‘Some of those interactions were scary,’ said comedian. Katherine Ryan has reflected on feeling unsafe in her early career when she noticed that “very strange lone-wolf men” audience members would follow her after shows. The Canadian comedian and actor rose to fame on British panel shows like 8 Out of 10 Cats, Never Mind the Buzzcocks, and Mock the Week, before appearing in her own Netflix series The Duchess.
In a new interview, Ryan reflected on travelling home after shows during her early career, and noticing that some audience members were following her. “When I started doing television, male audience members could be weird with me. I had this following of very strange lone-wolf men,” she told Good Housekeeping for its forthcoming February issue.

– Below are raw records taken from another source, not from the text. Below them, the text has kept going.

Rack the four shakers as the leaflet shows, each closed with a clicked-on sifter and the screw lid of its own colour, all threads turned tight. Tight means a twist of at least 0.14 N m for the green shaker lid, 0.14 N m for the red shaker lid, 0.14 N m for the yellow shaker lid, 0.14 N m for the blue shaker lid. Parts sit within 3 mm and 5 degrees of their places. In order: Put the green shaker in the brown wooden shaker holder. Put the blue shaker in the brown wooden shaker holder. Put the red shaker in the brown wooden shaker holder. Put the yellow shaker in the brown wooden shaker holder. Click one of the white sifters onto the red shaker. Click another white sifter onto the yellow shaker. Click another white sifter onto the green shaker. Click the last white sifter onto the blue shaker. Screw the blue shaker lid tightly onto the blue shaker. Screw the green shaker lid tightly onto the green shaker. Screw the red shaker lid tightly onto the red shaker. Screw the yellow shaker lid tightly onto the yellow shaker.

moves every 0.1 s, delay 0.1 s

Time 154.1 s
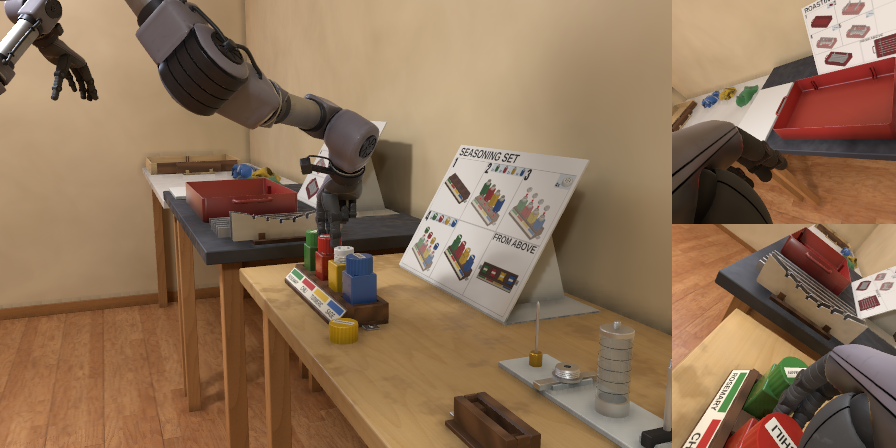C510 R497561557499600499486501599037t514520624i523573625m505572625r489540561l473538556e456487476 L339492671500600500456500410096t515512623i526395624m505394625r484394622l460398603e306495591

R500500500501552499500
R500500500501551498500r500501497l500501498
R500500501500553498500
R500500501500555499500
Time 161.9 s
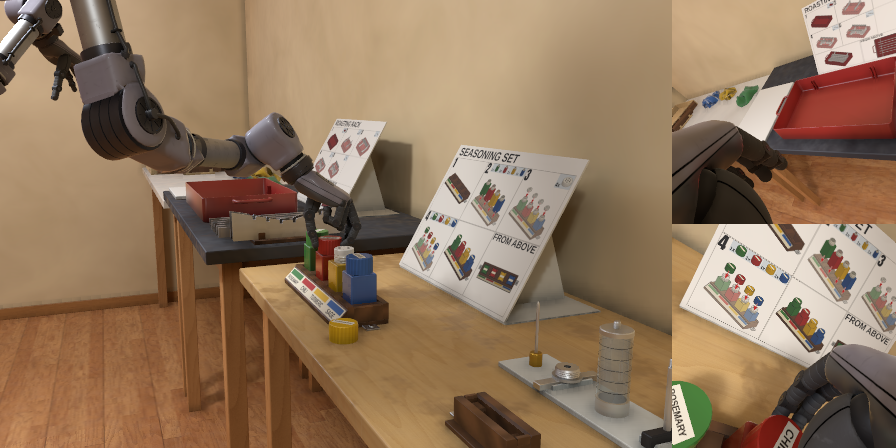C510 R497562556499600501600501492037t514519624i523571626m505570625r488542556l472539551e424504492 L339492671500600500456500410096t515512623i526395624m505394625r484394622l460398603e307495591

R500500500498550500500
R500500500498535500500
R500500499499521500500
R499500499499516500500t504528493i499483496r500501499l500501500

“Before I had a tour manager, they’d follow me on to the train and keep talking to me,” she said. “I was trying to be polite and create a boundary, but some of those interactions were scary.”. Ryan is often outspoken about topics surrounding women’s safety and violence against women.

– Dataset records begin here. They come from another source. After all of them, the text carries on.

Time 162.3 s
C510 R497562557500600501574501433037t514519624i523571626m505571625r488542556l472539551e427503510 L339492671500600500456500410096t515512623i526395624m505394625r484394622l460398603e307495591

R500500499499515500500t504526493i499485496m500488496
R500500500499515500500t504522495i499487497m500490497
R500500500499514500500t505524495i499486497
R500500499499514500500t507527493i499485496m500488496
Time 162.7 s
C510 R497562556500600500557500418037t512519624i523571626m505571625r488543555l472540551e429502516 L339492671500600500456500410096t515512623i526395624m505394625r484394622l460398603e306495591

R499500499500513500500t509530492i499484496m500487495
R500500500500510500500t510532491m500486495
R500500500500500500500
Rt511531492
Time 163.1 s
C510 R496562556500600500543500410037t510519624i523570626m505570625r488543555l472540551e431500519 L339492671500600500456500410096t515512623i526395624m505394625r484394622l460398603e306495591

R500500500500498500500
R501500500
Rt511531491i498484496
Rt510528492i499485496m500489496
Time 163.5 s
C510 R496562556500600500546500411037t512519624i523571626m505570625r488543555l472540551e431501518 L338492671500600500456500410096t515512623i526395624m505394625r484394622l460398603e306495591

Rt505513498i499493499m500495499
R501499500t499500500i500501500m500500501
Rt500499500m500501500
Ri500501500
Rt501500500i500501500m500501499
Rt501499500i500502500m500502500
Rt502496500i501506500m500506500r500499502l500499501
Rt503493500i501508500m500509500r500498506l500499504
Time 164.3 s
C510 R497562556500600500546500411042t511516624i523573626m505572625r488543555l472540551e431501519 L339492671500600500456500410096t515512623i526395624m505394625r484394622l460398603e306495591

The comedian previously expressed disgust over how her teenage daughter was routinely sexually harassed by much older men on a day out in London, calling a man who had filmed her daughter on the tube a “sick freak”. Speaking on her podcast Telling Everybody Everything, Ryan told listeners she was “p***ed off” because her daughter Violet and her cousin Lily had been sexually harassed “everywhere they went” in London.